Posts tagged Mental Health

An Altered State of Mind

This is your 7-year-old’s brain:


This is your 7-year-old’s brain on drugs:


Ok, maybe not on drugs, but how else would one describe this altered state of mind? As I’ve noted in my previous post, 2012 is the year I try to figure out our 7-year-old. He is a boy who, quite literally, colours outside the lines. I have spent 7 years misunderstanding and being misunderstood, loving passionately and being passionately angry, being amazed at how his mind works and then being utterly perplexed by how his mind works.

 Take the two pieces of art above. Picture #1 was created by the very same child who created picture #2, except that the contexts in which they were created were vastly different. Picture #1 was done in school during art class, while picture #2 was done at Kids’ Club, a fun extracurricular program which includes gym-time and snacks. I’m pretty sure there are other activities, but they are completely irrelevant to our son. If I understand correctly, picture #2 was created after a rip-roaring time in the gym and a snack of gingerbread men, black icing, and 5 M&Ms (to represent the 5 smooth stones that took down Goliath. Look closely at the picture and you may recognize the notorious ogre).
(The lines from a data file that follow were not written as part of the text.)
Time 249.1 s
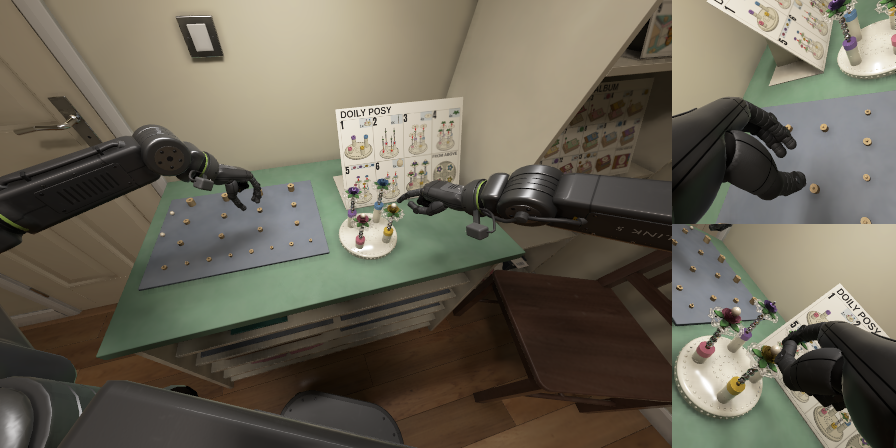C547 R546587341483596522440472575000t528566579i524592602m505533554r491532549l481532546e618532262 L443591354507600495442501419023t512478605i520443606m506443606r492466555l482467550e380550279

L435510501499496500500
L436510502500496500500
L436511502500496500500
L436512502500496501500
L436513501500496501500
 I used to think that art therapy and the like was a bit hokey, but after seeing this I’ve been converted. If this doesn’t describe the brain of a kid who’s mastered by his boundless energy, then I don’t know what does.
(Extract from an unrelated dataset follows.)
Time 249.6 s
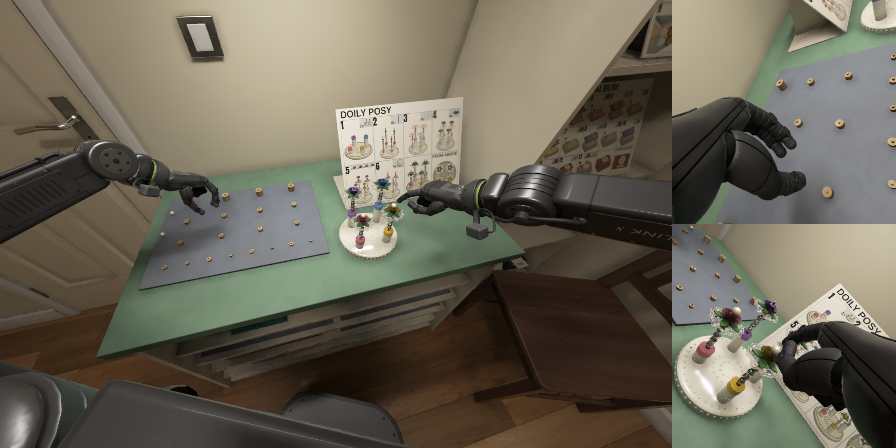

There are basically two types of people in the world: those who need some down-time after running around all day, and those whose energy levels sky-rocket as a result. I don’t need a shrink to tell me which kind of child we’re looking at every morning.

Getting him out of the building after Kid’s Club is the first challenge, because he spends his time running around the place like an excited puppy who can’t believe his owner has returned home. The difference is that our excited puppy doesn’t want to return home, because we have no regulation-sized basketball court in the basement.

Once home, it takes us a full 45 minutes to complete the non-story version of the bedtime routine, a routine that could be completed during a commercial break. Trying to talk him down from this frenzied state is like trying to reason with an agitated wolverine. You can try talking, but you’re probably better off getting out the tranquilizer darts.